Heading into another weekend like 2008

Just as we did too many times in 2008, we are about to enter into a weekend where all eyes are on government officials and their attempt to deal with a major financial problem. All the big European guns are in Frankfurt to settle differences and come to an agreement: Draghi, Trichet, Van Rompuy, Barroso, Schaeuble, Baroin, Juncker, Sarkozy, Merkel, and Lagarde. The French want to turn the EFSF into a bank that can tap ECB funding, the Germans don’t. The Germans want a 50%+ cut in the value of Greek bonds, European banks don’t. Some want to create country credit lines, the Germans don’t. European banks want to improve their capital ratios by shrinking, EU officials want them to raise private capital now irrespective of stockholder dilution.
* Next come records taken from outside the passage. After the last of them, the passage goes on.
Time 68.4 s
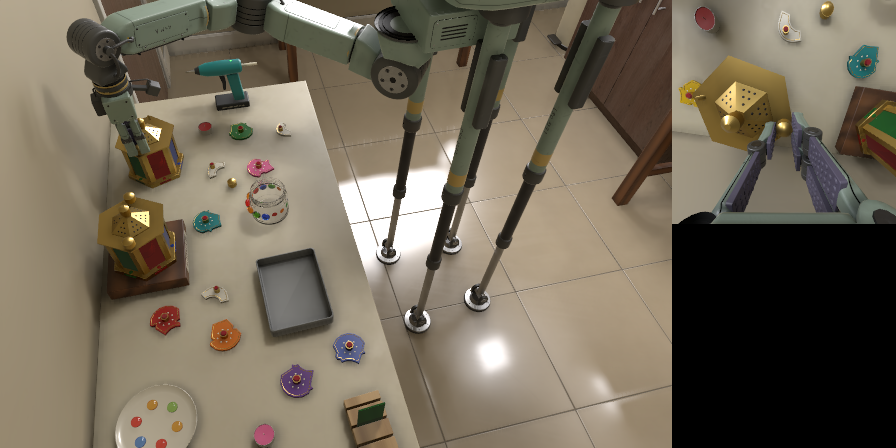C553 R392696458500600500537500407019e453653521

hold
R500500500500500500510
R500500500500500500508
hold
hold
What soup is going to be made out of this? As I’ve said before, the Germans will get what they want at the same time France fights to keep its AAA credit rating. Bottom line, since the EFSF can’t be leveraged thru direct loan guarantees because of legal reasons and the Germans don’t want the ECB involved, the parties are coalescing around a plan to have bond issuing countries borrow money from the EFSF that will then be put into escrow and would cover a % of principal in case of default. So yes, Italy for example would borrow even more money to partially backstop the borrowing of more money. It’s another example of taking on more debt to tackle a problem of too much debt but again, it’s all about buying time. Also, having the EFSF buy bonds of countries directly at auction is being discussed. In the mean time, bond yields in Italy and Spain continue higher. In Asia, the Shanghai index closed at the lowest level since Mar ’09 and helped to drag down the entire region on growth concerns. Brazil last night cut interest rates by 25 bps to 11.5% over concerns with slowing growth.